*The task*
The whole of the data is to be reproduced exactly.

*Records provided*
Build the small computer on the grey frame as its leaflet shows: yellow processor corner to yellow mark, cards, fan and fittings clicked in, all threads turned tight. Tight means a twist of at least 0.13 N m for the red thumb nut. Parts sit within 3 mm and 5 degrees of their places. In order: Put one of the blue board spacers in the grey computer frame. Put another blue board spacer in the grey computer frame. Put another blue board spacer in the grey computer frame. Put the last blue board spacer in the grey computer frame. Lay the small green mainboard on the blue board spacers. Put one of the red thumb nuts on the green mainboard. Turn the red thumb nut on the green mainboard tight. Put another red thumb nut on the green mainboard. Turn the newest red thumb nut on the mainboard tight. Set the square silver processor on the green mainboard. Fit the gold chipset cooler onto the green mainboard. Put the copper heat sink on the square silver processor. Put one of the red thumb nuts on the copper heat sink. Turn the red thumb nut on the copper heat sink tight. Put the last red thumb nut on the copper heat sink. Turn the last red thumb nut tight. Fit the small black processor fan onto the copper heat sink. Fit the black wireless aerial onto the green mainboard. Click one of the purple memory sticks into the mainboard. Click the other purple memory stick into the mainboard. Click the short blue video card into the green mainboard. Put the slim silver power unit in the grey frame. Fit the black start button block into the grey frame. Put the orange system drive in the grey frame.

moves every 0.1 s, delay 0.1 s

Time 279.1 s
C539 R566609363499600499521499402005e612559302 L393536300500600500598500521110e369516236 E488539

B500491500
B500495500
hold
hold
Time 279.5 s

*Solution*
Build the small computer on the grey frame as its leaflet shows: yellow processor corner to yellow mark, cards, fan and fittings clicked in, all threads turned tight. Tight means a twist of at least 0.13 N m for the red thumb nut. Parts sit within 3 mm and 5 degrees of their places. In order: Put one of the blue board spacers in the grey computer frame. Put another blue board spacer in the grey computer frame. Put another blue board spacer in the grey computer frame. Put the last blue board spacer in the grey computer frame. Lay the small green mainboard on the blue board spacers. Put one of the red thumb nuts on the green mainboard. Turn the red thumb nut on the green mainboard tight. Put another red thumb nut on the green mainboard. Turn the newest red thumb nut on the mainboard tight. Set the square silver processor on the green mainboard. Fit the gold chipset cooler onto the green mainboard. Put the copper heat sink on the square silver processor. Put one of the red thumb nuts on the copper heat sink. Turn the red thumb nut on the copper heat sink tight. Put the last red thumb nut on the copper heat sink. Turn the last red thumb nut tight. Fit the small black processor fan onto the copper heat sink. Fit the black wireless aerial onto the green mainboard. Click one of the purple memory sticks into the mainboard. Click the other purple memory stick into the mainboard. Click the short blue video card into the green mainboard. Put the slim silver power unit in the grey frame. Fit the black start button block into the grey frame. Put the orange system drive in the grey frame.

moves every 0.1 s, delay 0.1 s

Time 279.1 s
C539 R566609363499600499521499402005e612559302 L393536300500600500598500521110e369516236 E488539

B500491500
B500495500
hold
hold
Time 279.5 s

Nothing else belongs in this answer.